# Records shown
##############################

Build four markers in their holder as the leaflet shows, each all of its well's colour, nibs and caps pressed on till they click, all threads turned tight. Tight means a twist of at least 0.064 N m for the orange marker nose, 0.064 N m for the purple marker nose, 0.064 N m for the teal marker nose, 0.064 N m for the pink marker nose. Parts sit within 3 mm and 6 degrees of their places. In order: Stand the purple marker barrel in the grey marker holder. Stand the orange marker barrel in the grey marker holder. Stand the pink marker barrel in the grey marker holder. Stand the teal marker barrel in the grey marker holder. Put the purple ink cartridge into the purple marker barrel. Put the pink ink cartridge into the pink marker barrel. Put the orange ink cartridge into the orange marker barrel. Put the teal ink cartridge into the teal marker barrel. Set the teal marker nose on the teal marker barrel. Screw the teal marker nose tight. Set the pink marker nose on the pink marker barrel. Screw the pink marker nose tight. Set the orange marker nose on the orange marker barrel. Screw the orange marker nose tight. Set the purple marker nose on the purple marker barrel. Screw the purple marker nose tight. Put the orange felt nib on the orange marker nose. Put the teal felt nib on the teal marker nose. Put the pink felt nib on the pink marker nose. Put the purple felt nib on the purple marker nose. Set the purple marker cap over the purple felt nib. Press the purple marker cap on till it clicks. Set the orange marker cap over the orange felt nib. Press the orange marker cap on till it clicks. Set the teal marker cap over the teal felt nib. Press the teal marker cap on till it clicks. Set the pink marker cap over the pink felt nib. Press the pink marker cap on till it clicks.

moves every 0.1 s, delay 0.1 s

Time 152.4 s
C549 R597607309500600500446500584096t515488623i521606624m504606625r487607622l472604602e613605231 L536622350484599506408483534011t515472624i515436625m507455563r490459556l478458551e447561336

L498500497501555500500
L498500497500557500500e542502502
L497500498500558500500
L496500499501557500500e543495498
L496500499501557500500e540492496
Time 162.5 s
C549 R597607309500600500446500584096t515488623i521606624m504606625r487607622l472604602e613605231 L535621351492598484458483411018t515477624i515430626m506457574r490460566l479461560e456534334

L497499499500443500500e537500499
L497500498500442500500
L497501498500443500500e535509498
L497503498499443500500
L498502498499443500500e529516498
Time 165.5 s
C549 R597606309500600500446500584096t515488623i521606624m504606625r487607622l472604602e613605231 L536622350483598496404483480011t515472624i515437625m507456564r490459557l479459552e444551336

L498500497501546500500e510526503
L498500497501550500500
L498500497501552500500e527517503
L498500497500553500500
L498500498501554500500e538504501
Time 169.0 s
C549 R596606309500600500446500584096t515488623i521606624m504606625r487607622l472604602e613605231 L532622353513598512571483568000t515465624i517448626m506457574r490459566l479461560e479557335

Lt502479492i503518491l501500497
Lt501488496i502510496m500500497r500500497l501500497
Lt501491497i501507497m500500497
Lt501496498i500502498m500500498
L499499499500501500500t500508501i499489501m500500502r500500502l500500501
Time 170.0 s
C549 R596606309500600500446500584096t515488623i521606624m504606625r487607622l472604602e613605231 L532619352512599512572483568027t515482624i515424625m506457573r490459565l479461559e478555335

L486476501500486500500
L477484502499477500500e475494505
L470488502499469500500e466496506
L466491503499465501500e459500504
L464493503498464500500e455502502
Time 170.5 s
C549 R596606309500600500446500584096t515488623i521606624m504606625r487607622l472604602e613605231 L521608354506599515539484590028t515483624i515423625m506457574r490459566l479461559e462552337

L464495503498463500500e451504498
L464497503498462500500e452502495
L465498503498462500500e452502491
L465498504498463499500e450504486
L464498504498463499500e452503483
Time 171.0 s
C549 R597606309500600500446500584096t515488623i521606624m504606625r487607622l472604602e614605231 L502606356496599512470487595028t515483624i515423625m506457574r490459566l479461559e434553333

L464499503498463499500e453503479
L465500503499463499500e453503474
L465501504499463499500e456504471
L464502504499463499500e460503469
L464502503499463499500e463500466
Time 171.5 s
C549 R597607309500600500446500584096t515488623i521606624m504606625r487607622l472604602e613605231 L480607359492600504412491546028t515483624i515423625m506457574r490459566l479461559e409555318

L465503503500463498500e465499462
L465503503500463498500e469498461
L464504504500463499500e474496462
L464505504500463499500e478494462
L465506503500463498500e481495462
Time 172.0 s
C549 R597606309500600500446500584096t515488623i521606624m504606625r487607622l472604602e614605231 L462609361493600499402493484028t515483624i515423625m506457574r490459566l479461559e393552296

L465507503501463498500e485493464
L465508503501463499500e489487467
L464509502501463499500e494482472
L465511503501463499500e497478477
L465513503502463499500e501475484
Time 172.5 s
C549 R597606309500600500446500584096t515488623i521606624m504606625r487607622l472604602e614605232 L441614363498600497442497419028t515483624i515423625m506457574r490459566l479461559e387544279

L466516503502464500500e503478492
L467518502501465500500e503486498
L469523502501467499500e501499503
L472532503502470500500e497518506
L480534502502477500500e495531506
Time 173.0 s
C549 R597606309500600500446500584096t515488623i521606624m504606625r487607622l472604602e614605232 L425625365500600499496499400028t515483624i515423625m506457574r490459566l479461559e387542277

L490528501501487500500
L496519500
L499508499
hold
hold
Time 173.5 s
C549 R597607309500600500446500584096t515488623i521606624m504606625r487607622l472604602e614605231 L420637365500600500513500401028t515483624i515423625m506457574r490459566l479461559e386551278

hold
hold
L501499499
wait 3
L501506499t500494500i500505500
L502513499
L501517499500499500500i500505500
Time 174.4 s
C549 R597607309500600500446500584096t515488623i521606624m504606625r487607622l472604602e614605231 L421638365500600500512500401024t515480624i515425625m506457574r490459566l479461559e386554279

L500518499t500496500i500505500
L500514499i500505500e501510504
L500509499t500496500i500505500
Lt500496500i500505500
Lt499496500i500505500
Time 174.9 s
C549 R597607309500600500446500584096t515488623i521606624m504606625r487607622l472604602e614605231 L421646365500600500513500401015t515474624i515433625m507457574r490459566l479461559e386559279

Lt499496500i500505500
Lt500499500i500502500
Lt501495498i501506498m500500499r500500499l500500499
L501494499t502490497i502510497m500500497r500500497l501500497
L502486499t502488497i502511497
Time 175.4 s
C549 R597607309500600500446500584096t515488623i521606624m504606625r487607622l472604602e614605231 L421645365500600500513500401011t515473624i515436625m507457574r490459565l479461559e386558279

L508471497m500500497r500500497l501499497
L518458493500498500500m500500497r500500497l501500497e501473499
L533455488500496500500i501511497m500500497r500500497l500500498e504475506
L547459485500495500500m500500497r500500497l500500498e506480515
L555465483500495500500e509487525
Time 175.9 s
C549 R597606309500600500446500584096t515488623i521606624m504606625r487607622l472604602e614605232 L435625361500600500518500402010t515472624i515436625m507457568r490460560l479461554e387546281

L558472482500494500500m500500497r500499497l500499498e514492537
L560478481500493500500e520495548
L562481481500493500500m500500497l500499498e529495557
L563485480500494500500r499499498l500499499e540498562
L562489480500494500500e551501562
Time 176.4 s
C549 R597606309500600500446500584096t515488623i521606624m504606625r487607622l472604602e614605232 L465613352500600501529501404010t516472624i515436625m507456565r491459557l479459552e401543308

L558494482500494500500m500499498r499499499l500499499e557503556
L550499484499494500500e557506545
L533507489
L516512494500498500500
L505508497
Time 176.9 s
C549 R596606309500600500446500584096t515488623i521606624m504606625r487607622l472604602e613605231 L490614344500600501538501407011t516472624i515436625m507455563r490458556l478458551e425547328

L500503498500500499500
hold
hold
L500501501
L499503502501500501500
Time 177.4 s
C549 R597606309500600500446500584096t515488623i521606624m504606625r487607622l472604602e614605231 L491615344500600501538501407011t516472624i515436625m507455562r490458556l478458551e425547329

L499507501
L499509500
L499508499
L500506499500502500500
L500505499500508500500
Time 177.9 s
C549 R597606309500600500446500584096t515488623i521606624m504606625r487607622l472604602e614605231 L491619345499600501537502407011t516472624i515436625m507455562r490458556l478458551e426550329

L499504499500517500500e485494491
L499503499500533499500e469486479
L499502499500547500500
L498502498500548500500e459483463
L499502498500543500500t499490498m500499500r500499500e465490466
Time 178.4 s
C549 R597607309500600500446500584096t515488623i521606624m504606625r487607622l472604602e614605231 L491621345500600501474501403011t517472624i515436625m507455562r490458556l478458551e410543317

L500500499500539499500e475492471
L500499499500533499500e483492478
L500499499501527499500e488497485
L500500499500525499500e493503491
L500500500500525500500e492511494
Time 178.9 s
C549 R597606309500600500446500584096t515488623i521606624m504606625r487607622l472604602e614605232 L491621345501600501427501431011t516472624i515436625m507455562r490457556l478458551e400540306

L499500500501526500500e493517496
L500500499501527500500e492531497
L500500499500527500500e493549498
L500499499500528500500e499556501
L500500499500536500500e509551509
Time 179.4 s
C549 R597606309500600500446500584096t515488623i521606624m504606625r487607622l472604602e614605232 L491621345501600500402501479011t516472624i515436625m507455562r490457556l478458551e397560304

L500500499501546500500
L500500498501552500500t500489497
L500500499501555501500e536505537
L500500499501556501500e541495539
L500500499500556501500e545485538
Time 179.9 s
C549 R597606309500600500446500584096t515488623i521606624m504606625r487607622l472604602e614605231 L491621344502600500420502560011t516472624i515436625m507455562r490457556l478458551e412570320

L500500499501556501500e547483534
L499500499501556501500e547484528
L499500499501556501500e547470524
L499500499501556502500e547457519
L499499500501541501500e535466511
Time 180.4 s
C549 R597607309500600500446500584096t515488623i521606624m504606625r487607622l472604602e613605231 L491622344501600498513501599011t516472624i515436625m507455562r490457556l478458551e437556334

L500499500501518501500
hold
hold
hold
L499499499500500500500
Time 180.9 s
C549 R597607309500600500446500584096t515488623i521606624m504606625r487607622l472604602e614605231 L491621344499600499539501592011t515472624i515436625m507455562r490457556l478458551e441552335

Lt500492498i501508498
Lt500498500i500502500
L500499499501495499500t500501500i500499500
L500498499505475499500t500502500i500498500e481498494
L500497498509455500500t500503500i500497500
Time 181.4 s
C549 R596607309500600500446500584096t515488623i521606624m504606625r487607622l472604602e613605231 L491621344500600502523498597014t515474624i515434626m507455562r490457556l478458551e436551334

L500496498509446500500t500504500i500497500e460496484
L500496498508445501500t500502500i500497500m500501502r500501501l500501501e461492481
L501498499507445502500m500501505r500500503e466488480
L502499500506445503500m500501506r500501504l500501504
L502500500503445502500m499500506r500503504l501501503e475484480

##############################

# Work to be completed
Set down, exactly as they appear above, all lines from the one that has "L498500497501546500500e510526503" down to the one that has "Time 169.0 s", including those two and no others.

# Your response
L498500497501546500500e510526503
L498500497501550500500
L498500497501552500500e527517503
L498500497500553500500
L498500498501554500500e538504501
Time 169.0 s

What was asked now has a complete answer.